Starlink : ces satellites de SpaceX mettent en péril des recherches à plusieurs milliards !
Un tiers des satellites Starlink perturbent les observations radioastronomiques
Selon une récente étude relayée par Golem.de, près de 33 % des passages de satellites Starlink sont visibles dans les enregistrements des radiotélescopes. Cette pollution radio survient en quelques heures seulement et compromet sérieusement des programmes de recherche astronomique dont les coûts se chiffrent en milliards d’euros.

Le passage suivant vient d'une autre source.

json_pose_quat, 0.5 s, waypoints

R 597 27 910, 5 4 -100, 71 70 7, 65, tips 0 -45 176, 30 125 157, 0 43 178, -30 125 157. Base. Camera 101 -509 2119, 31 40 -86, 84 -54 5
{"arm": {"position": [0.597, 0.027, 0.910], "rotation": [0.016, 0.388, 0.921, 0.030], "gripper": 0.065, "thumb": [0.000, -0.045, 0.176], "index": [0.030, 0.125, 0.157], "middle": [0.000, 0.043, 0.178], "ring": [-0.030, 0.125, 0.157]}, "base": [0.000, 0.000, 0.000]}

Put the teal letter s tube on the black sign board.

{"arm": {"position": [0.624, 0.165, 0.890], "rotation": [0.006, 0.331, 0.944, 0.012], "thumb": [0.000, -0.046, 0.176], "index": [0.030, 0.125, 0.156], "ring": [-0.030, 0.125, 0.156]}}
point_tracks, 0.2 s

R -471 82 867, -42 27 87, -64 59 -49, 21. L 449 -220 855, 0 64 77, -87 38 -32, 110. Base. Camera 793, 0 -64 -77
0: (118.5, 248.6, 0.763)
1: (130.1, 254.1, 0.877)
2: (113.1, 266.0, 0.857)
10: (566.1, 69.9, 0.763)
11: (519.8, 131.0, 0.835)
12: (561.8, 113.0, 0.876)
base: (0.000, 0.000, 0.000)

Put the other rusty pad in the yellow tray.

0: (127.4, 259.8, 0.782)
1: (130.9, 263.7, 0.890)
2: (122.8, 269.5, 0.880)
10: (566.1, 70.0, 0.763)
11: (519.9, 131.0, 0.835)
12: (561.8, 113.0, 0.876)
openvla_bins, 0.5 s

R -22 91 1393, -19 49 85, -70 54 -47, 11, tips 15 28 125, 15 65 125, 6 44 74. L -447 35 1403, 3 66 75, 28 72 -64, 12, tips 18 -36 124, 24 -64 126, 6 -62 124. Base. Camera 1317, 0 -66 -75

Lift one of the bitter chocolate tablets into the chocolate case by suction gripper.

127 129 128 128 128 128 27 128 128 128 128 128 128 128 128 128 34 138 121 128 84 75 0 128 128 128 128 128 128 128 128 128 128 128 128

Pourquoi les astronomes sonnent l’alerte
Les observatoires radio observent les émissions de l’univers à des fréquences très faibles, souvent entre quelques mégahertz et quelques gigahertz. Les signaux captés proviennent de phénomènes aussi variés que :
- Les nuages de gaz interstellaires ;
- Les pulsars et leurs impulsions régulières ;
- La signature du fond diffus cosmologique (CMB) ;
- Les émissions radio de galaxies lointaines.
Ces courants faibles nécessitent des conditions d’observation ultra-certains. L’apparition soudaine d’un appareil non terrestre dans le champ de vue génère un « flash » parasite qui peut être interprété à tort comme un signal cosmique ou, pire, masquer des objets d’intérêt scientifique.
L’impact en quelques heures
L’étude souligne que, lors d’une session d’observation typique de quelques heures, un astronomique peut voir jusqu’à un tiers de ses images altérées par le passage des satellites Starlink. Les conséquences sont lourdes :
- Perte de données irremplaçables : certaines observations, notamment celles sur des phénomènes transitoires ou rares, ne peuvent être reproduites facilement.
- Augmentation des coûts : le temps passé à rejeter ou à traiter les données contaminées pèse sur des budgets déjà serrés.
- Risques pour l’avenir de certains programmes : les grands projets « Next-Gen » (SKA, ngVLA) reposent sur la disponibilité de bandes radio propres.
Les fréquences concernées
SpaceX a obtenu des autorisations auprès de la Commission fédérale des communications (FCC) pour utiliser plusieurs bandes. Les premières mésententes sont survenues dans les plages allant de 1 100 à 1 700 MHz, utilisées par :
- Les récepteurs VLBI (Very Long Baseline Interferometry) pour la mesure ultra-précise des positions stellaires ;
- Les études des molécules interstellaires (OH, H₂O) présentant des lignes spectrales dans ces fréquences ;
- Les suivis de satellites et détections de signaux faibles.
Lorsque les antennes Starlink émettent dans ces plages ou réfléchissent la lumière solaire sur leurs panneaux, les radiotélescopes captent à la fois le signal céleste et un bruit imposant, rendant certaines observations inutilisables.
Les solutions envisagées
Plusieurs pistes sont à l’étude pour limiter la pollution :
- Horodatage intelligent : décaler les observations critiques hors des créneaux de passage connus des satellites.
- Filtrage logiciel : utiliser des algorithmes pour repérer et supprimer les « flashs » liés aux passages de satellites.
- Modification des satellites : SpaceX teste déjà des « visières » anti-réflexion pour réduire la lumière solaire réfléchie.
- Coordination internationale : renforcer les échanges entre les opérateurs de constellations et les astronomes pour définir des zones de silence temporaire en orbite.
Ces actions demanderont un effort conjoint des agences spatiales, des entreprises et des institutions de recherche pour garantir la préservation du ciel radio.
Réactions de SpaceX et perspectives
SpaceX reconnaît les perturbations et affirme travailler à des solutions logicielles et matérielles. Elon Musk a évoqué des « ajustements de trajectoire » et des tests de configurations d’antenne pour minimiser les émissions vers les observatoires. Toutefois, avec plusieurs milliers de satellites déjà en orbite et plusieurs dizaines de lancements prévus chaque mois, l’ampleur du défi reste considérable.
Vers un nouveau cadre réglementaire
Les gouvernements et organisations comme l’UIT (Union internationale des télécommunications) envisagent de mettre à jour les règles d’utilisation du spectre et de la coordination orbitale :
- Définition de zones protégées autour des grands observatoires ;
- Obligation pour les opérateurs de fournir des éphémérides en temps réel ;
- Sanctions en cas de non-respect des standards anti-interférence.
Le but est de trouver un équilibre entre innovation commerciale et sauvegarde du patrimoine scientifique de l’humanité.